Esa visión de Lacan hace que la propuesta de Sara Mesa de desprendernos de las capas familiares parezca una quimera o, como poco, una tarea titánica. Aunque tampoco es que debamos de creer todo lo que dice (o lo que creemos que dice) Lacan, puesto que las interpretaciones sobre el mito de Antígona han sido innumerables, realizadas desde las ópticas más variadas y con «escupitajos» que no solo alcanzan a Goethe, sino a otros pensadores como el mismo Hegel, como hace Maite Larrauri en un artículo de este mismo medio.
Pero más aún, hay quienes escupen sobre todo lo que puedan, aunque no aludan específicamente a Antígona y sí en concreto al concepto de Até.
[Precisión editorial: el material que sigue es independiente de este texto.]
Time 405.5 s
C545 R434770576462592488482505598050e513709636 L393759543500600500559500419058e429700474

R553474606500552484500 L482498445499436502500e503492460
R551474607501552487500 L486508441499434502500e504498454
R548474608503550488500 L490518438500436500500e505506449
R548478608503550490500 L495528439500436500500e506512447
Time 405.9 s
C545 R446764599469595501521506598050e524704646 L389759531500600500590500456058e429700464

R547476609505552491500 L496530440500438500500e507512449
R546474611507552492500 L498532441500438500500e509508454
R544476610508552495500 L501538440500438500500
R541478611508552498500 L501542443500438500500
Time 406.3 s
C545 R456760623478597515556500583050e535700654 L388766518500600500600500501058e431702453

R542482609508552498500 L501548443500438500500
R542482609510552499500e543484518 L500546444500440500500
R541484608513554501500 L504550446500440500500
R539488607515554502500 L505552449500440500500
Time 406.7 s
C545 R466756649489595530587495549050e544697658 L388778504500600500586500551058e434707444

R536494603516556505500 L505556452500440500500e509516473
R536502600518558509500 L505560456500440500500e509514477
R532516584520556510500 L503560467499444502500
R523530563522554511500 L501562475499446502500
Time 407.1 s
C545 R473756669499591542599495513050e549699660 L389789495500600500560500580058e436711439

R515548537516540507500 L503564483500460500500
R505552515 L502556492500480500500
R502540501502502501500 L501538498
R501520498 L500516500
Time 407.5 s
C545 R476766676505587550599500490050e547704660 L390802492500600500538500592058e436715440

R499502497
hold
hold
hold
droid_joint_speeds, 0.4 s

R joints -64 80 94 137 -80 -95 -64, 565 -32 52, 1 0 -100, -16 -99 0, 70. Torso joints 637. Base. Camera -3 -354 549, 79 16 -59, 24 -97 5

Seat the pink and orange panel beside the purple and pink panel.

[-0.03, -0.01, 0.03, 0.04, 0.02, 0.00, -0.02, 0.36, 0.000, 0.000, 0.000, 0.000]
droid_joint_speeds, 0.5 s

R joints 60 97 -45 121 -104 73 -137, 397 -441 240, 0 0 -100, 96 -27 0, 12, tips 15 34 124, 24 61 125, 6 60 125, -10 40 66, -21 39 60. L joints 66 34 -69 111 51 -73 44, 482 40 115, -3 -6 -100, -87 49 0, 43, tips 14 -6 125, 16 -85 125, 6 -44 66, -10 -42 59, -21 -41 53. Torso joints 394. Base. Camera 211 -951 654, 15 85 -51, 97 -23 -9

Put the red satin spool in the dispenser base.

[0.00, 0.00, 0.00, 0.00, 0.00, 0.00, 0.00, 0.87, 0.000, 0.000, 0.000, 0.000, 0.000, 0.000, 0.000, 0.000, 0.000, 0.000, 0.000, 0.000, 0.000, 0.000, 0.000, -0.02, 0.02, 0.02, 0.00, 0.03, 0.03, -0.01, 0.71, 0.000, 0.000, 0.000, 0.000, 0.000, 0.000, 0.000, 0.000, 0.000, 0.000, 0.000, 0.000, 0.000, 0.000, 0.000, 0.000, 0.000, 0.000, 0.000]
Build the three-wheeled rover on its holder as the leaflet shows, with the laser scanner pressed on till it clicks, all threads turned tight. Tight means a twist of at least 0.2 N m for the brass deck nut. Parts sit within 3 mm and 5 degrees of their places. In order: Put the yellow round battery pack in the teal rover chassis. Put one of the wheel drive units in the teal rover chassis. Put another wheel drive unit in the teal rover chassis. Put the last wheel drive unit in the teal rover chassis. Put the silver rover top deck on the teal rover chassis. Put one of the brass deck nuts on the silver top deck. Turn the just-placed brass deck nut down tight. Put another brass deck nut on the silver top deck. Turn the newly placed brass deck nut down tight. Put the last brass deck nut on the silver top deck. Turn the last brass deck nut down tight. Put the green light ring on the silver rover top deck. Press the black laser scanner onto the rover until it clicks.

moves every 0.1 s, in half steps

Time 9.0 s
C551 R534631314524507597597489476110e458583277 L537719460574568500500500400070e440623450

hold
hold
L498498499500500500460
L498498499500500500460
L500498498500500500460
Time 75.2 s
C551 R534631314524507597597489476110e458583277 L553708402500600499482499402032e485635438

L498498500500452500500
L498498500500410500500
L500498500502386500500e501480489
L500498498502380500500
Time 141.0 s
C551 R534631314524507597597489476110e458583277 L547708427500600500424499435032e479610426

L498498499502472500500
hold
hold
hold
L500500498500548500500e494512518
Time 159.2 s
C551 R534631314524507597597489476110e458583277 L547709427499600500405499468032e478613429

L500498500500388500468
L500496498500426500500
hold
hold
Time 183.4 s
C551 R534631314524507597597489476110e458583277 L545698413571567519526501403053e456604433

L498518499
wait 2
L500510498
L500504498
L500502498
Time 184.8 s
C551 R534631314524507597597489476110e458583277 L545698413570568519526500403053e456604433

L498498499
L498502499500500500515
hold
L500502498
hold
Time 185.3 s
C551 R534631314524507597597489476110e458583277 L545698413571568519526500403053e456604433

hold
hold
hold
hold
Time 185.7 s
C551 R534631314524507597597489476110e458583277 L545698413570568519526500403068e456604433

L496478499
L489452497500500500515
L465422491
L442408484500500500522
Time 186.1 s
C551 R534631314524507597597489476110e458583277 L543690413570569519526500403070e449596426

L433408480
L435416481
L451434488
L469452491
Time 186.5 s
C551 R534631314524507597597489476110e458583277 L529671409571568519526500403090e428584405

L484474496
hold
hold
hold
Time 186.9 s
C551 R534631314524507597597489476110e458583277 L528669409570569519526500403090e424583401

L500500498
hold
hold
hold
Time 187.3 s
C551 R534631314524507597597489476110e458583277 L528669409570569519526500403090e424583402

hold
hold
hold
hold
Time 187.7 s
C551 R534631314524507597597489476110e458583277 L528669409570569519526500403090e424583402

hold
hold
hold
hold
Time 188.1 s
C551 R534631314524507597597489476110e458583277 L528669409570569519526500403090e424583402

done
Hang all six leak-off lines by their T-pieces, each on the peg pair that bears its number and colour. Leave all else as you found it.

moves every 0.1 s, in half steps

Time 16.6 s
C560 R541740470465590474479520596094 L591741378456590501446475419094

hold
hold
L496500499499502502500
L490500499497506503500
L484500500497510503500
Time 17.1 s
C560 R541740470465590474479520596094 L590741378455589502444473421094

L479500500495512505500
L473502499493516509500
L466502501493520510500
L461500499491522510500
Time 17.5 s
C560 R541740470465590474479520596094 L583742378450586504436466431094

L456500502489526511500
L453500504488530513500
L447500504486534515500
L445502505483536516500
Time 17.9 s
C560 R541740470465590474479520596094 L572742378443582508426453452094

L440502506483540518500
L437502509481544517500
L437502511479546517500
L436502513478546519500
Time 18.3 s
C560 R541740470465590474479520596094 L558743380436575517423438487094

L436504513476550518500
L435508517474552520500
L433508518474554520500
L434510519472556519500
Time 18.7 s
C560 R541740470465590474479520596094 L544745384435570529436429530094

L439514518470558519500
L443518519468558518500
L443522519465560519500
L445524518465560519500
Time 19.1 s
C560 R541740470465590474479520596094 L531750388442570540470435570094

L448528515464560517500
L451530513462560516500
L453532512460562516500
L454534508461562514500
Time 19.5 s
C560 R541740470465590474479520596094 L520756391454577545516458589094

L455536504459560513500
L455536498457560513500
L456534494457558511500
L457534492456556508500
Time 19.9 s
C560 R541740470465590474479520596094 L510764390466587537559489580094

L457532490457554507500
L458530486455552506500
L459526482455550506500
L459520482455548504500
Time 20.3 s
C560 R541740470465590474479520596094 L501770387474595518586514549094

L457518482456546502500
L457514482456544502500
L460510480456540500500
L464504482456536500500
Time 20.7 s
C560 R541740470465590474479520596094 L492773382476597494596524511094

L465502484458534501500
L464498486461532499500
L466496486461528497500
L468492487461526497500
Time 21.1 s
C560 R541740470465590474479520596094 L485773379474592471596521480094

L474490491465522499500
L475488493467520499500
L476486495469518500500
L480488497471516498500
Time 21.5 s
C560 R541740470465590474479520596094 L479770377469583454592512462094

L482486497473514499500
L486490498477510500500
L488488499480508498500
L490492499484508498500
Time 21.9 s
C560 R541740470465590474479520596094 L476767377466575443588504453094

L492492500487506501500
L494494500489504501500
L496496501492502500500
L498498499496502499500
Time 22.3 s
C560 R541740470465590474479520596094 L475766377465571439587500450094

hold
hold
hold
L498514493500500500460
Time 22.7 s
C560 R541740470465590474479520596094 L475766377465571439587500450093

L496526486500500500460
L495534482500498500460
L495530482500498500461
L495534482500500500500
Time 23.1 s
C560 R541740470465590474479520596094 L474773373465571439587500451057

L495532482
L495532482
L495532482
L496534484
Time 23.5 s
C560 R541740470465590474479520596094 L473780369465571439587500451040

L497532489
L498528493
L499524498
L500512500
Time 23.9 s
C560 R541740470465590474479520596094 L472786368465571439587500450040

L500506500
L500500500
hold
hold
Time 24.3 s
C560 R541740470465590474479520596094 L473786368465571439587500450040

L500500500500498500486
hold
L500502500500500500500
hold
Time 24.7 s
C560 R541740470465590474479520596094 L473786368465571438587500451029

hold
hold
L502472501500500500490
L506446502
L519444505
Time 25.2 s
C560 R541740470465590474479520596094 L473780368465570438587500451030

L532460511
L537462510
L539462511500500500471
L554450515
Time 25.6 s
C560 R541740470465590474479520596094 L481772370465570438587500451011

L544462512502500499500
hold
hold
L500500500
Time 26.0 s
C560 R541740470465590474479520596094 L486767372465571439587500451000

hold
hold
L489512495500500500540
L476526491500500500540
Es el caso de Mary Kaar quien en su magnífica obra El club de los mentirosos puede ser quien, con su habitual tono divertido, irónico e incisivo, dé con la clave para entender la Até y enfrentarnos a los designios familiares: «En una de esas visitas descubrí la casa calcinada de los Thibideaux y me topé con el término griego até. En las epopeyas antiguas, cuando un héroe echa un polvo, se carga a alguien o, simplemente, se le va la pinza, siempre puede achacarlo a Até, una suerte de pasión arrebatadora pseudodiabólica que anula la razón. Por ejemplo, después de haberle levantado la novia a Aquiles, dice Agamenón: «Até me cegó y Zeus me privó de todo entendimiento». El vino puede invocar a la diosa Até, pero sólo si está embrujado. Dado que Até es una entidad sobrenatural, exime de toda culpa por sus actos a quien se ve poseído por ella. Cuando los vecinos intentaban explicar el asesinato-suicidio del clan de los Thibideaux después de treinta años segando el césped, sacando la basura y acudiendo con asiduidad a los oficios religiosos, lo hacían sirviéndose de una única paráfrasis cuyos orígenes relacioné con la noción homérica de Até: el señor Thibideaux estaba «mal de los nervios». Por mucho que hurgué no obtuve una explicación más elaborada».